The World Cup has taken America and social media by storm.  Naturally, people are motivated to share highlights from the world’s biggest sporting event on Twitter.  Videos, GIFs, and screengrabs of the tournament are rampant.  But given the expensive nature of World Cup rights and highlights, the networks that had to fork over hundreds of millions are starting to play hardball with online content providers.

According to the Wall Street Journal, FIFA, as well as ESPN and Univision, are not just putting the clamps on random YouTube videos here and there.  They are pursuing major web portals who put together their own highlight packages.  In fact, both SB Nation and Slate.com have been targeted by rightsholders for copyright infringement after putting together their own highlight packages:

Since the start of the tournament Vox Media-owned sports site SB Nation, one of the chief purveyors of quick World Cup content, has had two accounts suspended on Vine, according to its managing editor Brian Floyd.

SB Nation received suspension notices from Twitter, Mr. Floyd said, after a complaint from media-protection company Irdeto, which works on behalf of Univision.

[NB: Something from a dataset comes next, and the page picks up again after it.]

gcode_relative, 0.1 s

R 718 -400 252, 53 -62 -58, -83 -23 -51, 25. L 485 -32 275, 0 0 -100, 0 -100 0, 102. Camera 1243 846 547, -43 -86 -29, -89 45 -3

“They don’t seem to mind people Vine-ing funny stuff like fans,” explained Clay Wendler, who quickly crafts Vines for SB Nation. But when it comes to goals — breathtaking moments of glory seemingly tailor-made for the six-second looping video format — rights-holders are more stringent, Mr. Wendler said. Twitter did not respond to requests for comment on its policies regarding World Cup content.

SB Nation and Twitter aren’t the only sites to feel the pressure. On Friday Slate.com published a hugely entertaining video rounding up all 136 goals scored during the group stages of the World Cup tournament.

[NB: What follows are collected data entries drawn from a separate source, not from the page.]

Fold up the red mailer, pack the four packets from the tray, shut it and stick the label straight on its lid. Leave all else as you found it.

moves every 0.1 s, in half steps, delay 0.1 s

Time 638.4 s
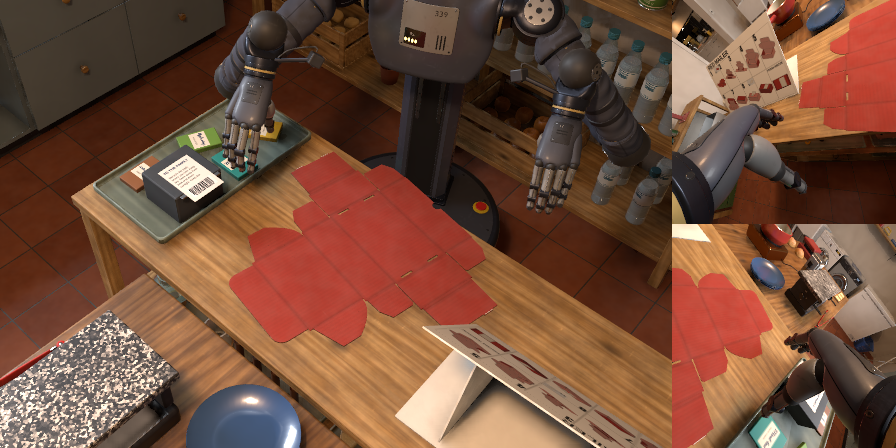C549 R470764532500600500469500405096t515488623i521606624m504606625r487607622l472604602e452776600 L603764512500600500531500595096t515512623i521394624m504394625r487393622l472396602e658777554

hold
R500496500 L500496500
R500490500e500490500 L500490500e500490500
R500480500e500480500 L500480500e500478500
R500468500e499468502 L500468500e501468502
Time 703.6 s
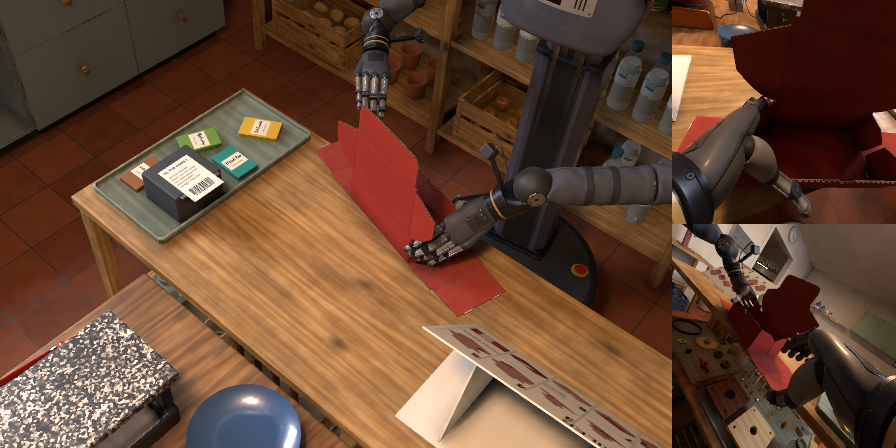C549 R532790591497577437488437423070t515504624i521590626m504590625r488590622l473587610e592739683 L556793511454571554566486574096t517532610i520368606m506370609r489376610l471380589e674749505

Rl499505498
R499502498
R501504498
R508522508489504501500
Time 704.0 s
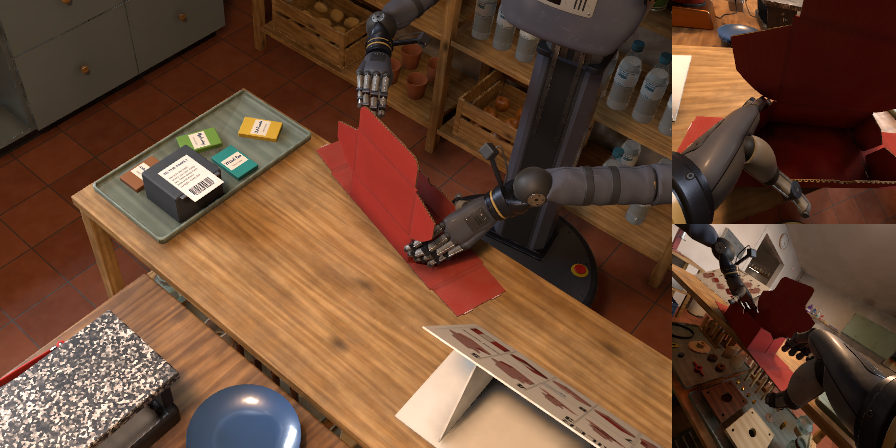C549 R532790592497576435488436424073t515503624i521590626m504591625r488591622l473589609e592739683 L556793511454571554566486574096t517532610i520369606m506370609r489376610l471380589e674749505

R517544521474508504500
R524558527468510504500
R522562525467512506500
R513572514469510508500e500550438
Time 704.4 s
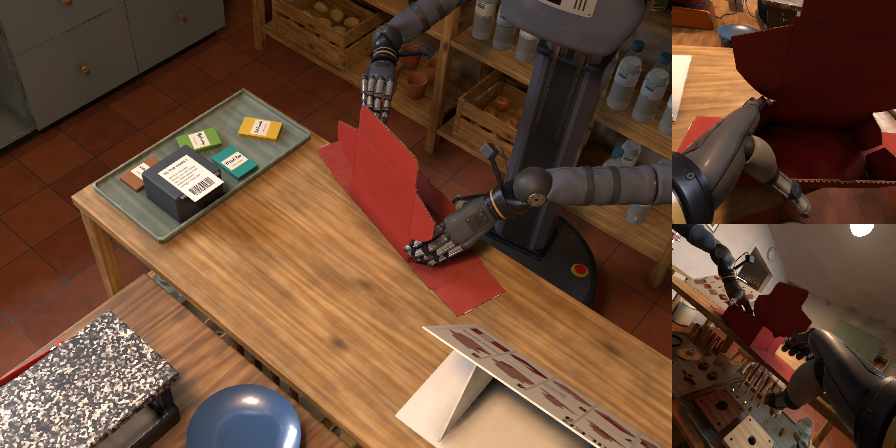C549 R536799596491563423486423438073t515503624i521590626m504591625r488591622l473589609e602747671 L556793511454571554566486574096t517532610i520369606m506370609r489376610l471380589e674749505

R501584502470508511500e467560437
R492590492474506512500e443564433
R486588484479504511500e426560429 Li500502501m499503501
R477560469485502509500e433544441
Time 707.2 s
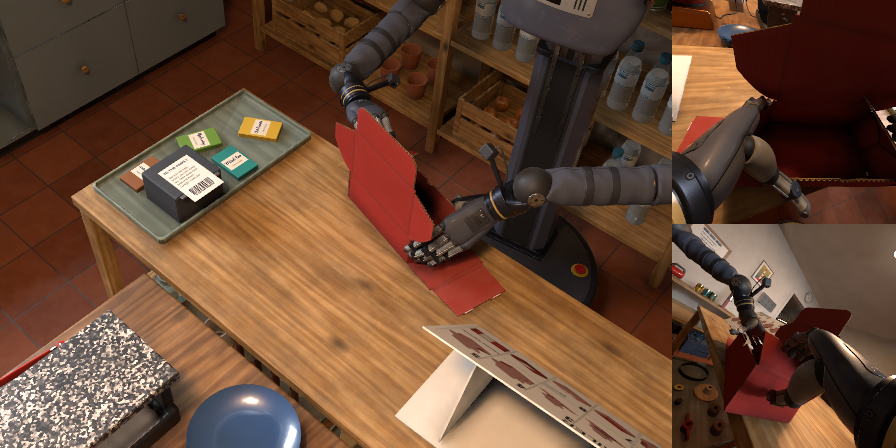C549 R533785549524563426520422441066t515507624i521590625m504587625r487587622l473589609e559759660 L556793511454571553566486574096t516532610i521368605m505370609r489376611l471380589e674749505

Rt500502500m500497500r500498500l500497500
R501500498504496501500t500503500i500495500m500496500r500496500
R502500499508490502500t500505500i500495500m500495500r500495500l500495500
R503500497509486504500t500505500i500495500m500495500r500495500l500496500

The 8-minute video was the type of content rabid soccer fans devour and share, which is presumably why Slate decided to cut it together in the first place. The video, which also carried pre-roll advertising for a range of major brands, generated nearly 2,000 shares across Facebook and Twitter in a few hours, and likely thousands of video ad views in the process.

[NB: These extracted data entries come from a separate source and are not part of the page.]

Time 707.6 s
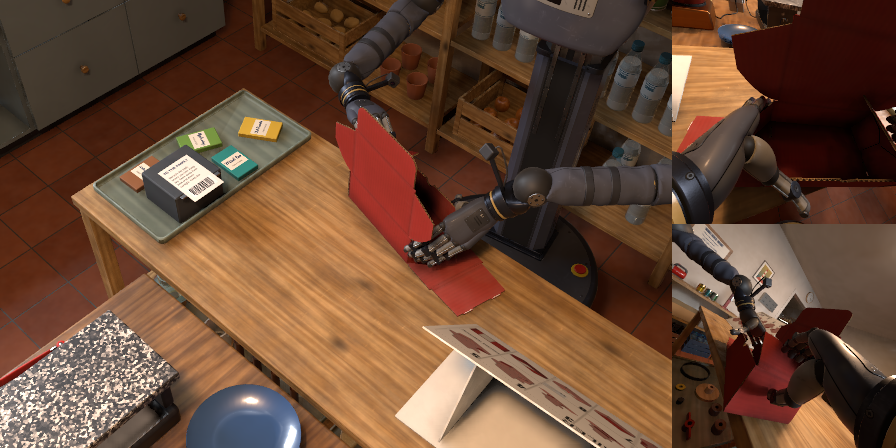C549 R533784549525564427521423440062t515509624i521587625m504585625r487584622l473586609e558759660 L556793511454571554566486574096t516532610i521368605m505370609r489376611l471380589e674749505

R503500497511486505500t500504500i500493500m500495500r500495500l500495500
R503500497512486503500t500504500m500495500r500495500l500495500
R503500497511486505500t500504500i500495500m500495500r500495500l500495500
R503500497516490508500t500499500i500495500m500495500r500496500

Following inquiries from CMO Today, however, the video was promptly removed from the Slate site Friday. A person familiar with the matter said the publisher removed the video after being contacted by ESPN.

It’s a very sad and predictable development for those who champion fair use and social media sharing of World Cup highlights.  It’s impossible for FIFA and the television networks to shut down every website, YouTube user, and social media account that puts up a Vine of James Rodriguez’s goal of the tournament.  Why put in all of the time and effort to go after sites like SB Nation and Slate when those videos are going to pop up again in another form?  Shutting down World Cup videos and Vines on the internet is like trying to stop a raging river with your bare hands.  It’s just not going to happen.

It’d be great to see more leagues and networks take the NBA’s more laissez-faire approach to online video and realize that the more content that exists on the internet, the better it is for promoting the league or event in question.  Does it really hurt ESPN’s bottom dollar that much if Slate posts a video of every World Cup goal so far?  Or would it encourage new fans to check out the World Cup who haven’t yet?  To ESPN’s credit, they’ve made a ton of their videos embeddable for blogs and other content providers to use, which has been a great development throughout the tournament.  One wonders why that more progressive strategy doesn’t take another step forward.